Reliability

SeaPortal is a fast first-pass triage that fails over, not a universal fetcher. It is fast and reliable on static / server-rendered pages and signals when a page needs a real browser. Across the raw open web a large share of hosts are CDN/DNS infrastructure that never serve HTML, so headline “success” looks low until you net those out.

The numbers below are a frozen snapshot of the committed live sweeps.
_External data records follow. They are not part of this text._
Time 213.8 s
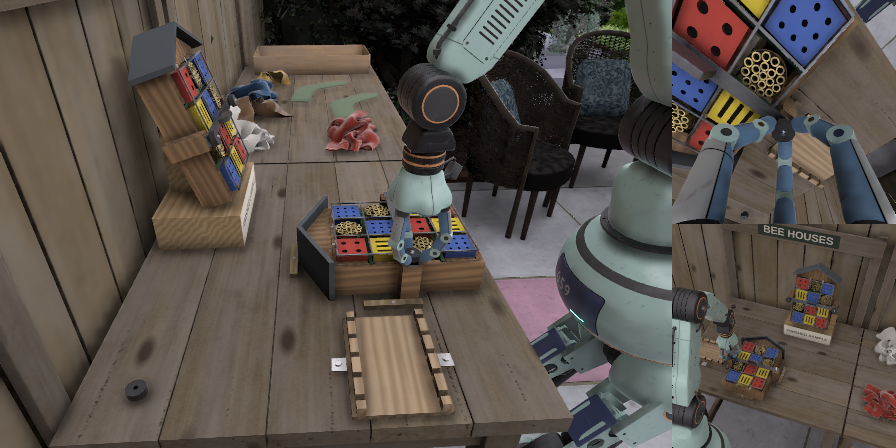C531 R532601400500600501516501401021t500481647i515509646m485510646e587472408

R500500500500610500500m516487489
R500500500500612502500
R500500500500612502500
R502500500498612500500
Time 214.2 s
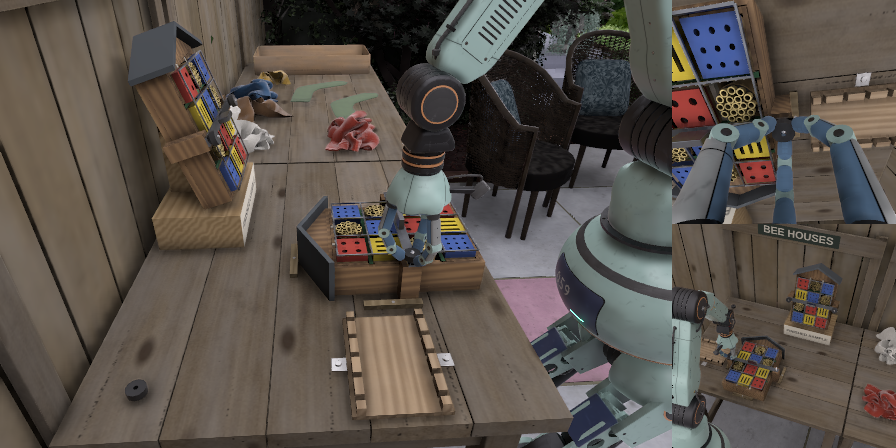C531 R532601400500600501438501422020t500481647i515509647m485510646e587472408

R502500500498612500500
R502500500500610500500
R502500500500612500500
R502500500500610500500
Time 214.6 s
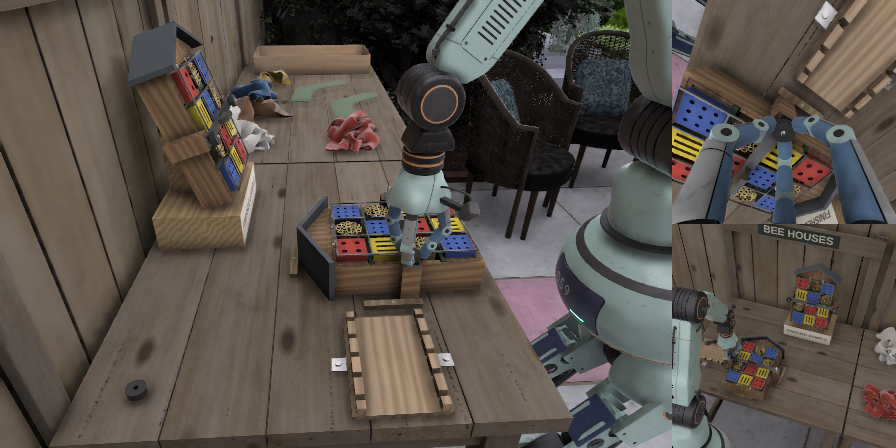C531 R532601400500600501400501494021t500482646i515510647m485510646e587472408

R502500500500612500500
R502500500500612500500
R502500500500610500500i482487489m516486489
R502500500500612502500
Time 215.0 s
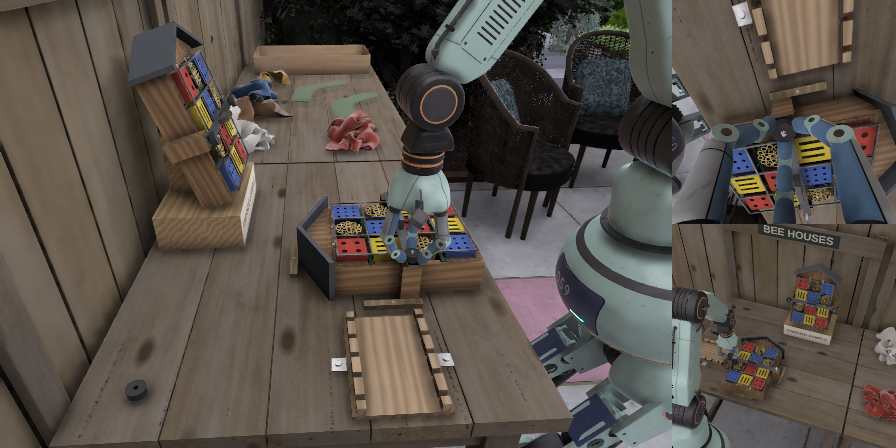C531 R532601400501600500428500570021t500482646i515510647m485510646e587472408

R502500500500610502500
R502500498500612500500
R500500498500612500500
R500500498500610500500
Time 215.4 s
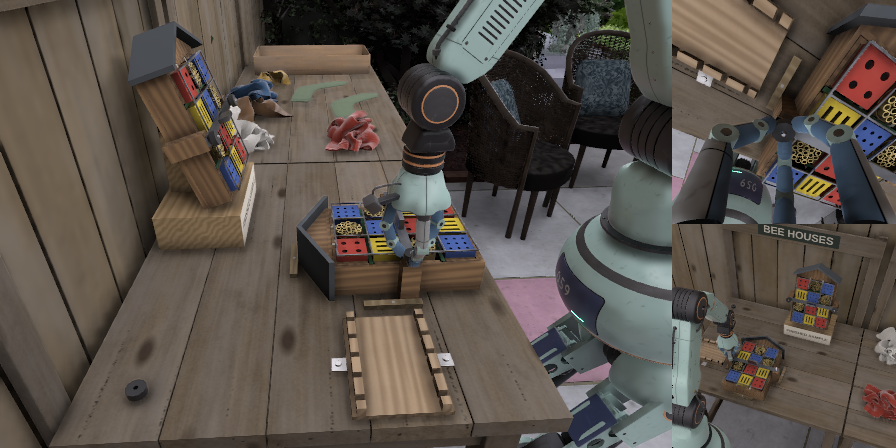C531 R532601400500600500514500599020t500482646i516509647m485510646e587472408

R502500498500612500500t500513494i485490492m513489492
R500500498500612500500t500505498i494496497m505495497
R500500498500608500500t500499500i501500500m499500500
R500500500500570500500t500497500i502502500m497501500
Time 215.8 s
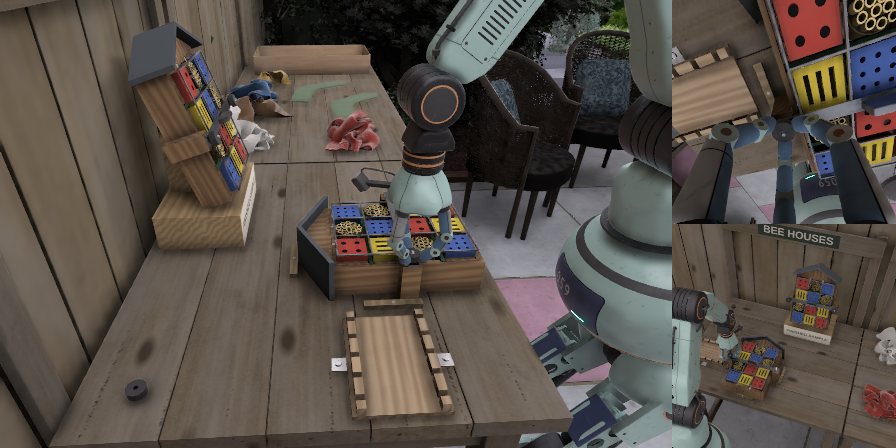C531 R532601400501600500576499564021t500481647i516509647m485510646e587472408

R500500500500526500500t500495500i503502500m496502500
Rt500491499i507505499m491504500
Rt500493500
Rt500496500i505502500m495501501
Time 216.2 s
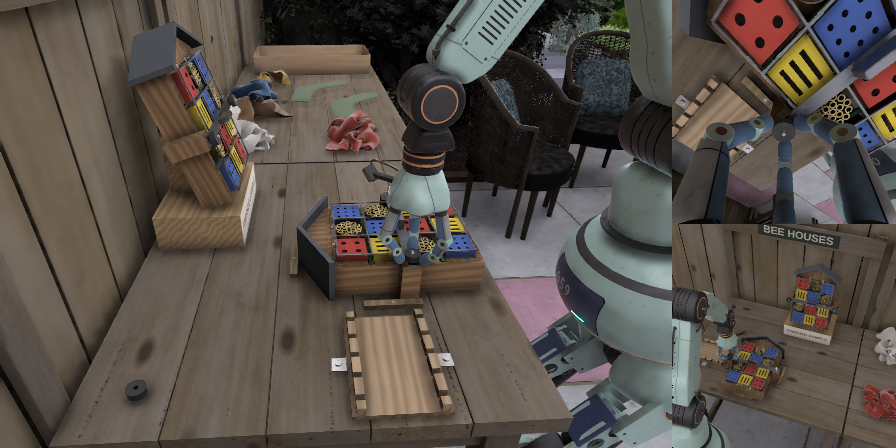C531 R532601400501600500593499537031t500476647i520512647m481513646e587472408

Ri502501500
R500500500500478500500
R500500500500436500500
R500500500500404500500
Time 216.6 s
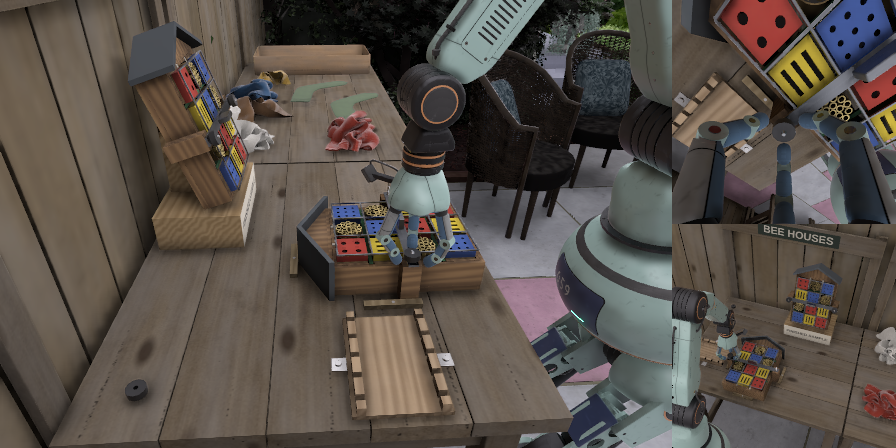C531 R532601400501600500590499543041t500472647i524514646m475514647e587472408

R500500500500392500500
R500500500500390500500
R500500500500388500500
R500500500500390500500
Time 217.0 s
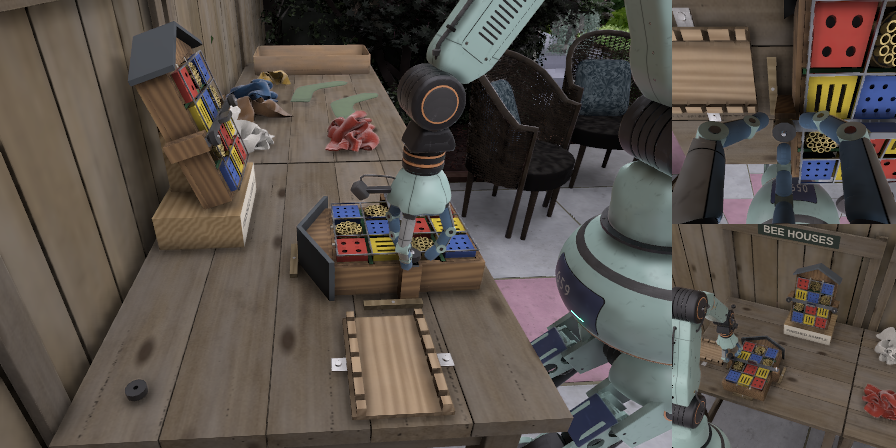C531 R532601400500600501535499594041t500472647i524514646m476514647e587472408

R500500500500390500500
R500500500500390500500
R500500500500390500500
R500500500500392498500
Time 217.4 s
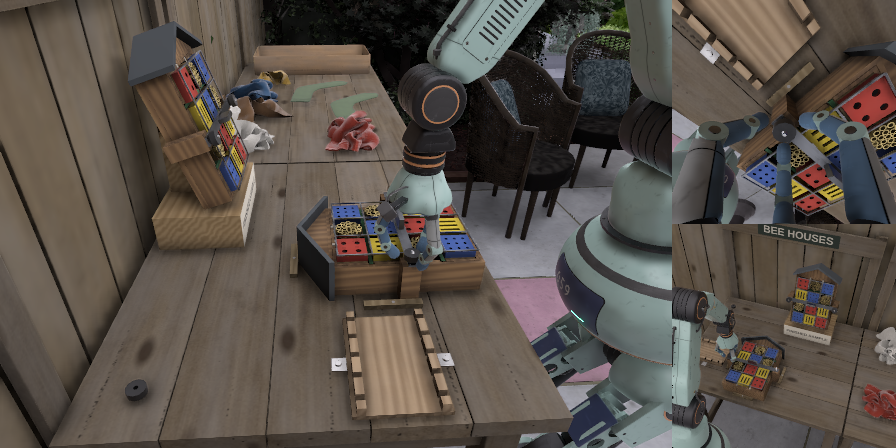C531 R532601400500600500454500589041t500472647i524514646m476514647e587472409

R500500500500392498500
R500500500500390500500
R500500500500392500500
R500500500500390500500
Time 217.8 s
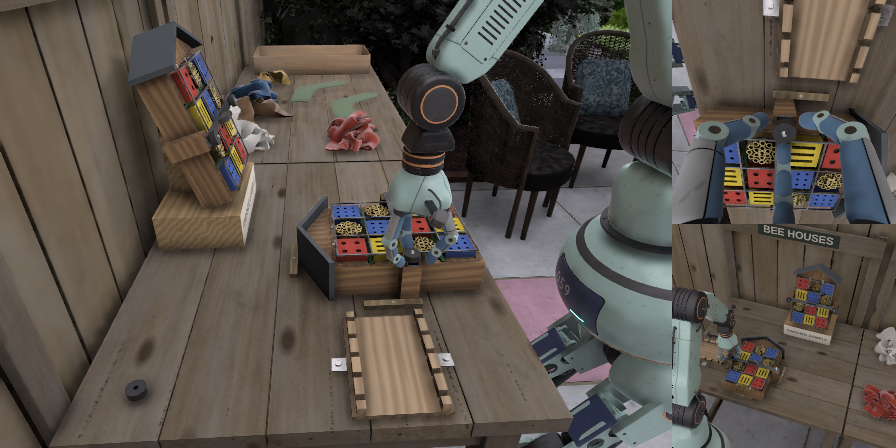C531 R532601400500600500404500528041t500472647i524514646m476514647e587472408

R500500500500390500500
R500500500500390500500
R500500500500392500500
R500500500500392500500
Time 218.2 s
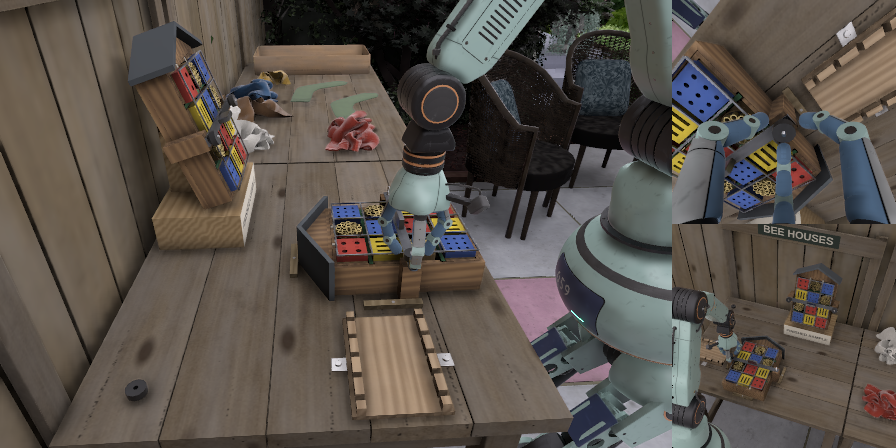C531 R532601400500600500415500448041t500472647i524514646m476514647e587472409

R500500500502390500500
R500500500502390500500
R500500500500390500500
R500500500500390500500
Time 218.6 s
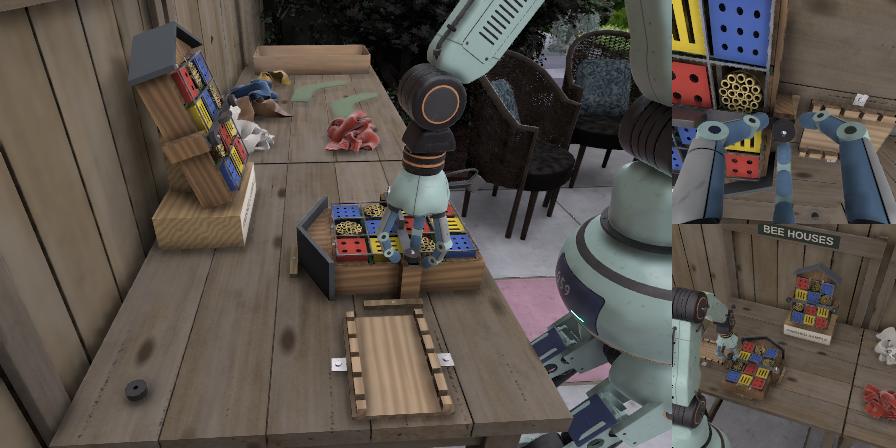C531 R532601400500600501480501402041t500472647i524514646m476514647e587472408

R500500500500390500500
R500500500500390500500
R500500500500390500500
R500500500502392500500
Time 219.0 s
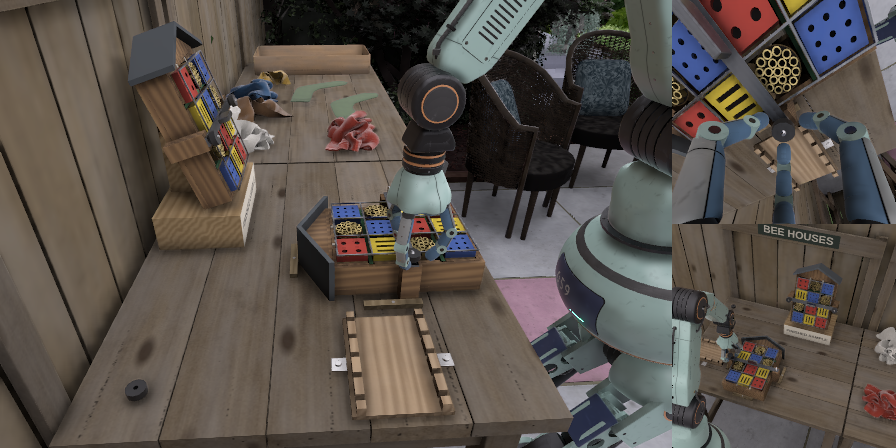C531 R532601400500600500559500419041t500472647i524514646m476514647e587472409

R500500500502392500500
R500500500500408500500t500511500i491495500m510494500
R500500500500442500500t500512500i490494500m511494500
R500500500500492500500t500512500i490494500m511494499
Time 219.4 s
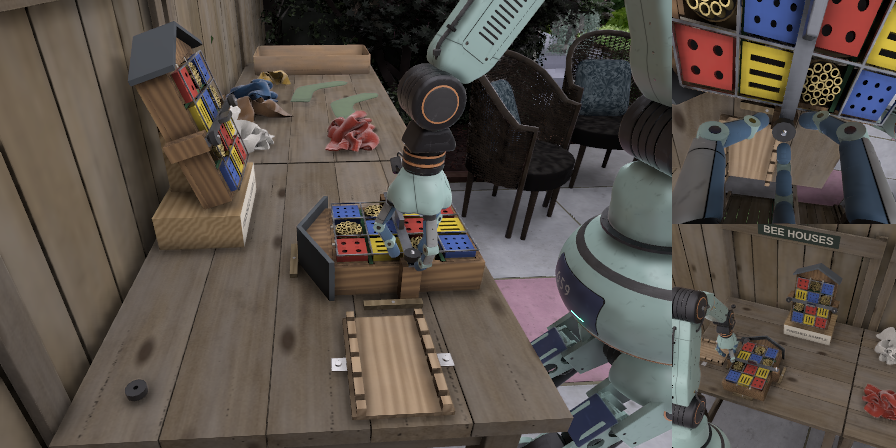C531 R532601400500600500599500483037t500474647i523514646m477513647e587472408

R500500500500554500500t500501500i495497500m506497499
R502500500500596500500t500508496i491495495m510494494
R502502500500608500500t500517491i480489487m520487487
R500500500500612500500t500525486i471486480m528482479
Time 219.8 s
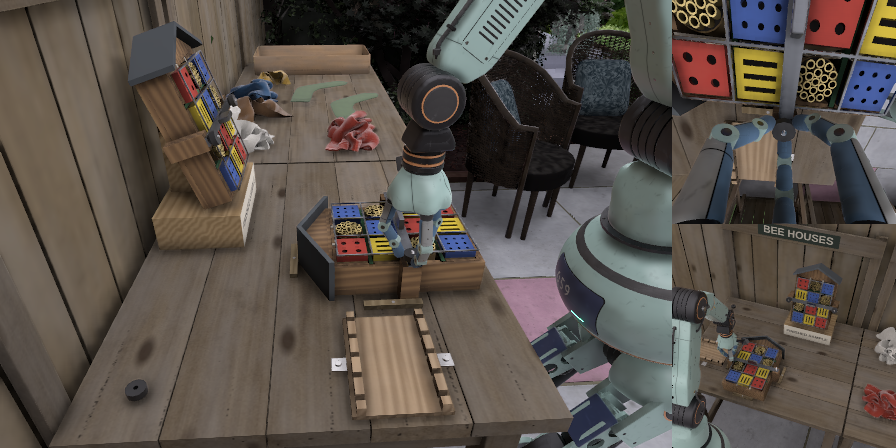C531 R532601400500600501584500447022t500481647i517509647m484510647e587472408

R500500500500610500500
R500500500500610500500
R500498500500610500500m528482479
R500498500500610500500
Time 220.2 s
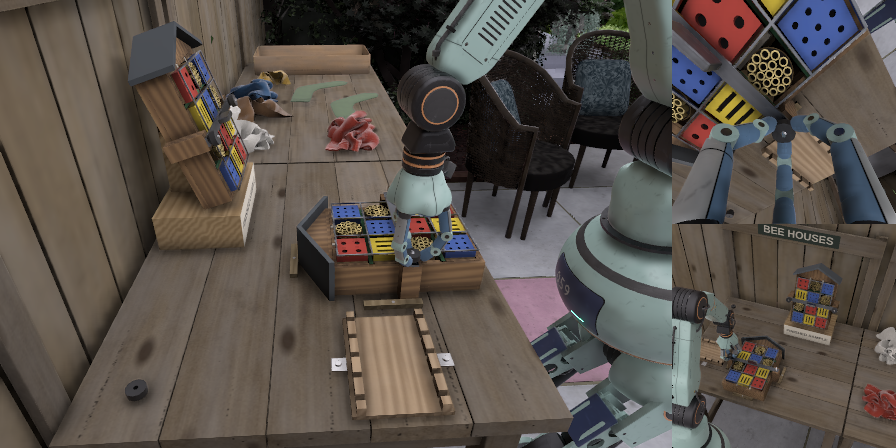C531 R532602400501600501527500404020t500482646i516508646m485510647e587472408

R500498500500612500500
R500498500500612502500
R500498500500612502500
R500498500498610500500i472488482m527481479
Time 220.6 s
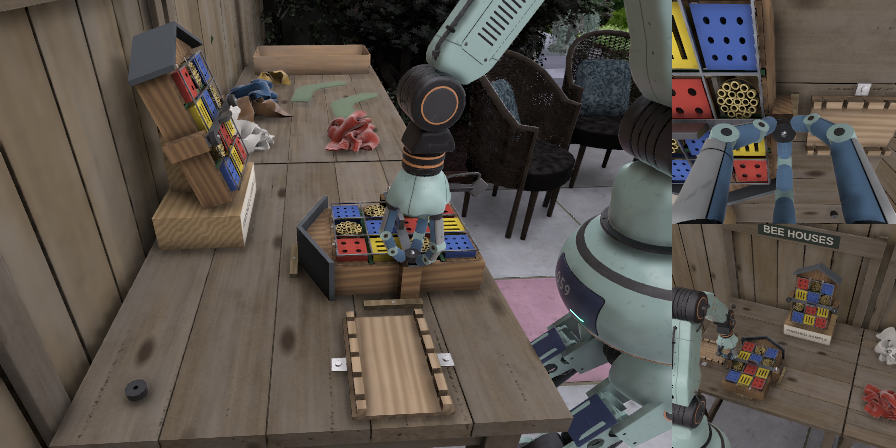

Regenerate at any time with ./dev bench sweep (see seabench); reports land under tests/bench/reports/ (git-ignored, regenerated per run).

Summary

Reachable, in-niche (static/SSR)Across the open web (Tranco top-1000)
Latency (ok fetches)p50 ~1s, p95 ~2sp50 ~1.6s, p90 ~10.6s, p95 ~15.5s
Success~94% ok40.3% ok — ~53% netting out the ~242 dead CDN/DNS infra hosts

Route on the browser-recommendation signal (profile.decision / browserRecommended) and set --timeout; fail over to a browser rather than assuming every URL extracts.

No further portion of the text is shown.